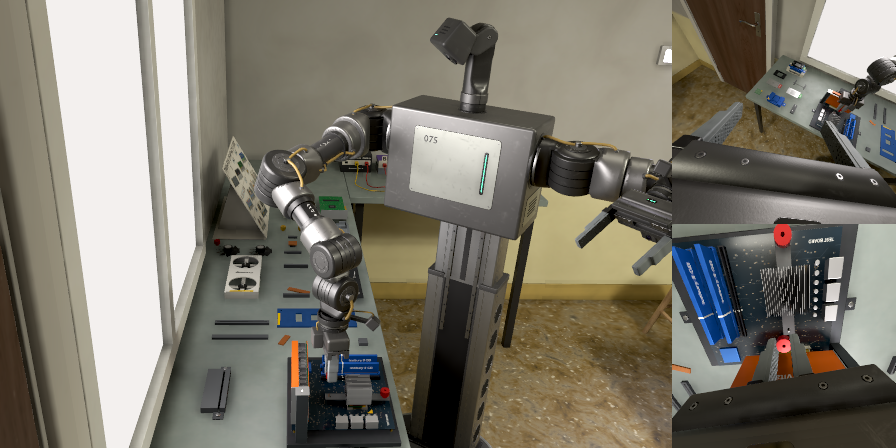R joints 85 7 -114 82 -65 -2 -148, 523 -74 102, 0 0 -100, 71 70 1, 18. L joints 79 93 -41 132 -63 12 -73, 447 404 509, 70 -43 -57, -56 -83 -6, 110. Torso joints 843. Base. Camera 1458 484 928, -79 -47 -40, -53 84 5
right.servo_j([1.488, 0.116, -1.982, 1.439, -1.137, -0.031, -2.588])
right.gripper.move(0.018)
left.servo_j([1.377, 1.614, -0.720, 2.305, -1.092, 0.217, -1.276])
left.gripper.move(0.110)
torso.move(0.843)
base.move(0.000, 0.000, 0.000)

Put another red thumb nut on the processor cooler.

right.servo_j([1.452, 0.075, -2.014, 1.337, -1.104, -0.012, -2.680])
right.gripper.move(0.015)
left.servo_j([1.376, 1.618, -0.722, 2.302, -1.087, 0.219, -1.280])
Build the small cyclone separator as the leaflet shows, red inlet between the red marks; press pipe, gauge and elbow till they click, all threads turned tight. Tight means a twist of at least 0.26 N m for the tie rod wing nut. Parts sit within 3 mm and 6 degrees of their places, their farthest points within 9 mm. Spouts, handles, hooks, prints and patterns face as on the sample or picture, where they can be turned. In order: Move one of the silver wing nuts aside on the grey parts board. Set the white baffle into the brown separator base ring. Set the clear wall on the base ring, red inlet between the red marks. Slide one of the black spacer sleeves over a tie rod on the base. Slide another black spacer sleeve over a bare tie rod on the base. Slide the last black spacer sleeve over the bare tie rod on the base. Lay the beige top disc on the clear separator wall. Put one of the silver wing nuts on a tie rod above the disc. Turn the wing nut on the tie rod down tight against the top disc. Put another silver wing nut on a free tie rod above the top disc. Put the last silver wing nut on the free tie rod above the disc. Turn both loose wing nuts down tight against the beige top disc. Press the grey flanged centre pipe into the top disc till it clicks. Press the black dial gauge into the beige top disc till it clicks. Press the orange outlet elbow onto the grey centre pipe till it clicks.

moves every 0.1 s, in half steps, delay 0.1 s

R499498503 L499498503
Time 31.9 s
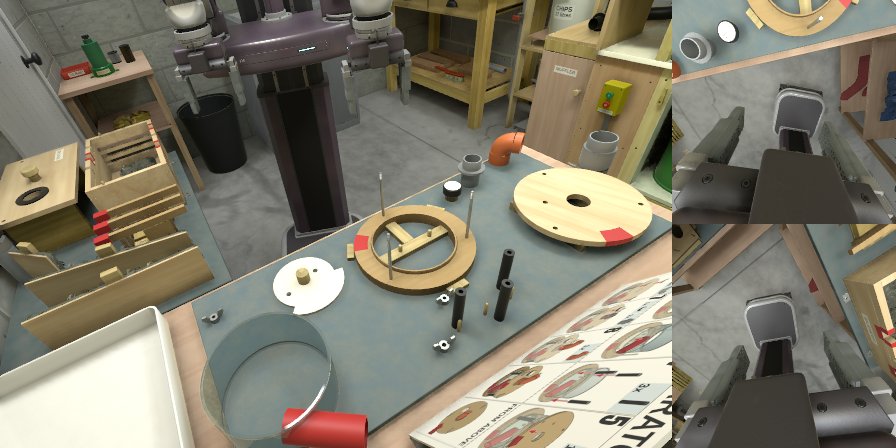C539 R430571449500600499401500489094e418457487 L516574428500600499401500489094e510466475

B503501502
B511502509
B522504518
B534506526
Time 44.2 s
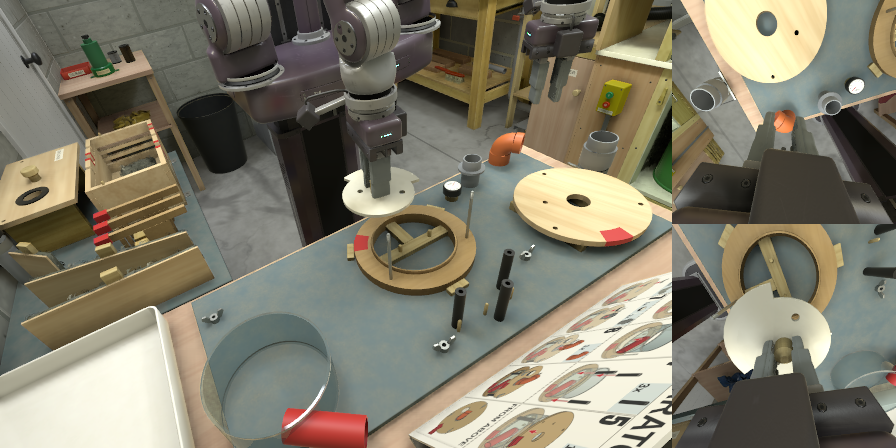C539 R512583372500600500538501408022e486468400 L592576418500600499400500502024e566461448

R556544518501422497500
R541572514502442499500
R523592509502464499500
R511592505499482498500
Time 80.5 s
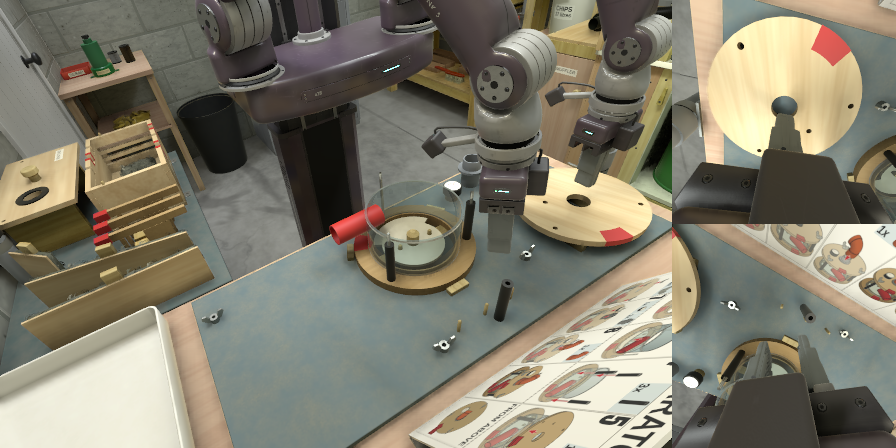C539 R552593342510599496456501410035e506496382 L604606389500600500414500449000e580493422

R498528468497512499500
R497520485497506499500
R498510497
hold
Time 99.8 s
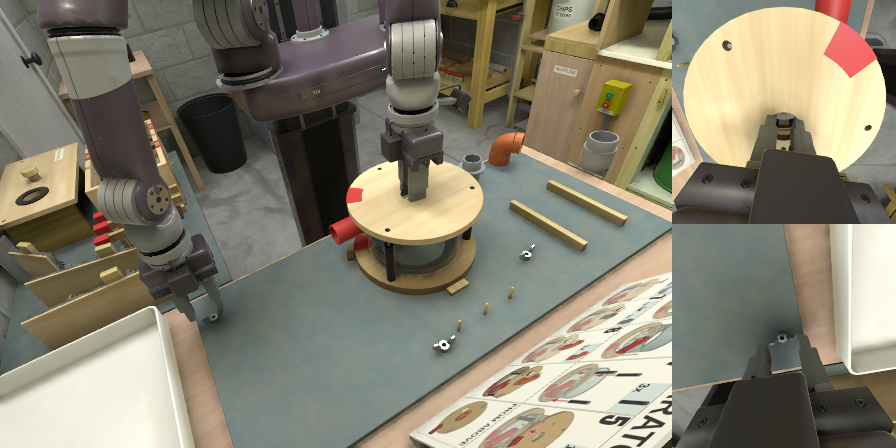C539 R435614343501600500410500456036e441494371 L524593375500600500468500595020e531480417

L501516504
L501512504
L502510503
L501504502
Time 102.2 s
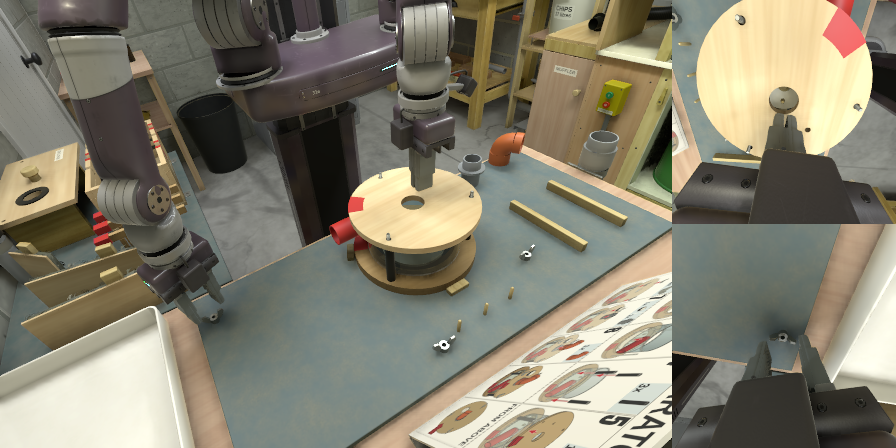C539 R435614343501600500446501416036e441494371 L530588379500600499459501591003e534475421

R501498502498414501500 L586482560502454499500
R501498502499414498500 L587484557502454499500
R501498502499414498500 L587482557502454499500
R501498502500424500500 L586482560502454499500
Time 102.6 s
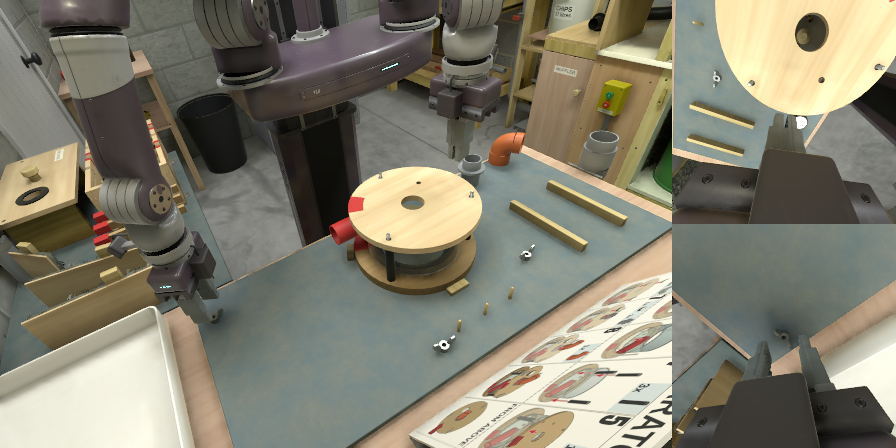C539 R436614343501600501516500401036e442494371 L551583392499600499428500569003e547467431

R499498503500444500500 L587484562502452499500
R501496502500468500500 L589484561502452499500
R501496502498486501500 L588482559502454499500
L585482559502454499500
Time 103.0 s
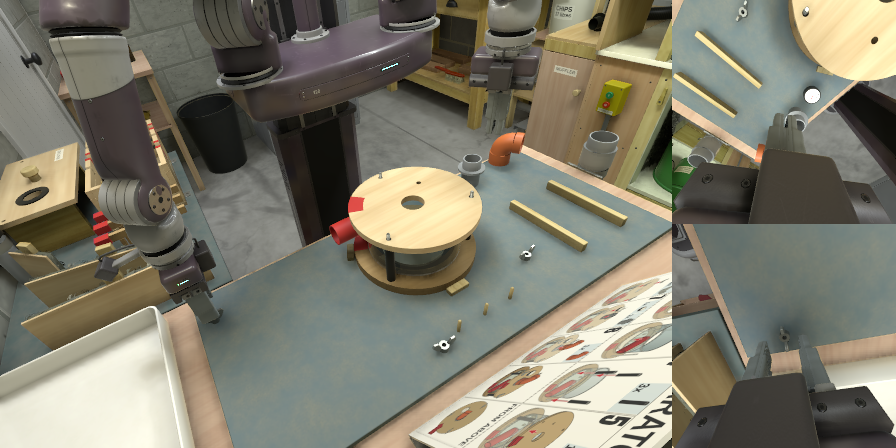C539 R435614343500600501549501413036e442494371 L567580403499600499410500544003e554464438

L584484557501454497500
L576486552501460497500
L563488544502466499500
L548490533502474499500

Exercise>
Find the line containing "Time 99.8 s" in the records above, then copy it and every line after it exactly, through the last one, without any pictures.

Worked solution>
Time 99.8 s
C539 R435614343501600500410500456036e441494371 L524593375500600500468500595020e531480417

L501516504
L501512504
L502510503
L501504502
Time 102.2 s
C539 R435614343501600500446501416036e441494371 L530588379500600499459501591003e534475421

R501498502498414501500 L586482560502454499500
R501498502499414498500 L587484557502454499500
R501498502499414498500 L587482557502454499500
R501498502500424500500 L586482560502454499500
Time 102.6 s
C539 R436614343501600501516500401036e442494371 L551583392499600499428500569003e547467431

R499498503500444500500 L587484562502452499500
R501496502500468500500 L589484561502452499500
R501496502498486501500 L588482559502454499500
L585482559502454499500
Time 103.0 s
C539 R435614343500600501549501413036e442494371 L567580403499600499410500544003e554464438

L584484557501454497500
L576486552501460497500
L563488544502466499500
L548490533502474499500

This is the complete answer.